Generative self-retrieval
A reasoning model surfacing facts from its own parameters by generating them as text, where those generated facts then condition and improve its final answer.
How do reasoning language models pull deep facts out of their own memory? A concept called generative self-retrieval explains this process.
When a model works through a tough question, it writes down related facts as part of its chain of thought. By generating these facts, it brings them into its immediate workspace, which helps it recall the correct answer.
This is a lot like how human memory works, through a process called spreading activation. When you think of one concept, it naturally triggers related thoughts. For a language model, recalling neighboring facts builds a contextual bridge to an answer that would otherwise be out of reach.
For example, to name the tenth king of Nepal, a model might first list the nine kings who came before him. That list acts as scaffolding to help it reach the tenth. Researchers proved this by taking those intermediate facts and feeding them directly to a model with its reasoning turned off. The model still got the answer right, showing that the written facts themselves carry the benefit.
But this mechanism is as fragile as it is powerful. Because the model generates these facts from its own memory, it can easily make things up. If it hallucinates even one stepping-stone fact along the way, the final answer is highly likely to be wrong.
Generative self-retrieval is a mechanism by which a reasoning language model accesses knowledge stored in its own parameters by writing it out as text. During its chain-of-thought, the model generates facts that are topically related to the question, and those generated facts serve as context that conditions the final answer.

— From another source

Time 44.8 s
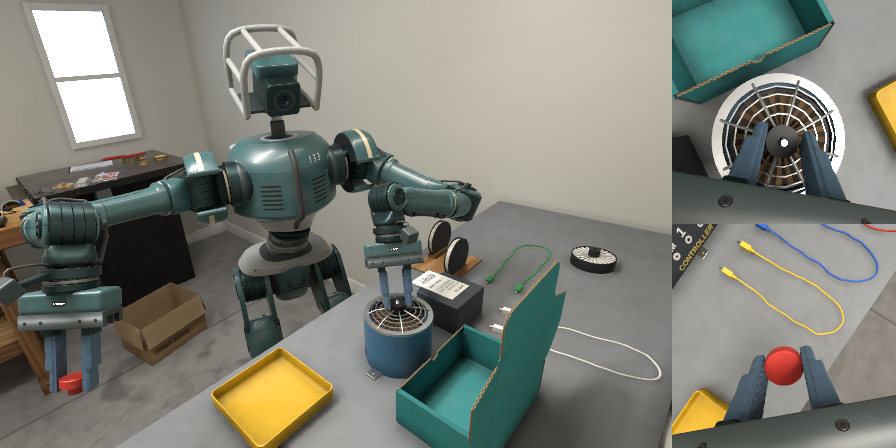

The retrieval happens through generation itself: producing the related facts is what brings them into the model's working context, where they raise the probability of recalling the correct answer.

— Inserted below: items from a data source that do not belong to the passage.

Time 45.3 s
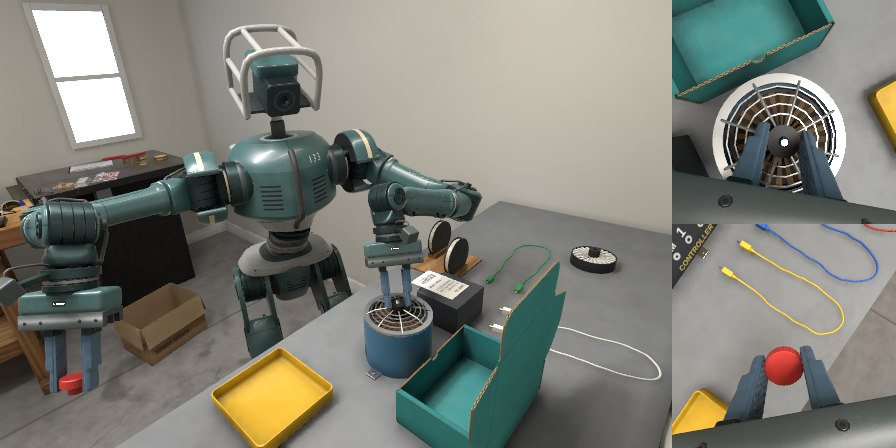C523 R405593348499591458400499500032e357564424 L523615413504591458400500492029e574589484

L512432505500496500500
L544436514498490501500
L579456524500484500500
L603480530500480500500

The term was introduced by Gekhman et al. (2026) in "Thinking to Recall: How Reasoning Unlocks Parametric Knowledge in LLMs." It draws on the cognitive idea of spreading activation, where processing one concept lowers the retrieval threshold for related concepts in a semantic network. A reasoning model appears to do something analogous: by recalling neighboring facts, it builds a contextual bridge toward an answer that would otherwise stay out of reach. The paper supports this by extracting the facts a reasoning trace surfaced, feeding them back to the model with reasoning switched off, and recovering most of the accuracy gains, which indicates the surfaced facts themselves carry the benefit. A case study makes it concrete: to name the 10th King of Nepal, the model first lists the preceding nine, and that scaffolding is what lets it reach the tenth.
The mechanism is powerful and fragile at once. Because the model generates the intermediate facts from its own parameters, those facts can be hallucinated, and traces containing hallucinated facts are substantially more likely to produce hallucinated final answers.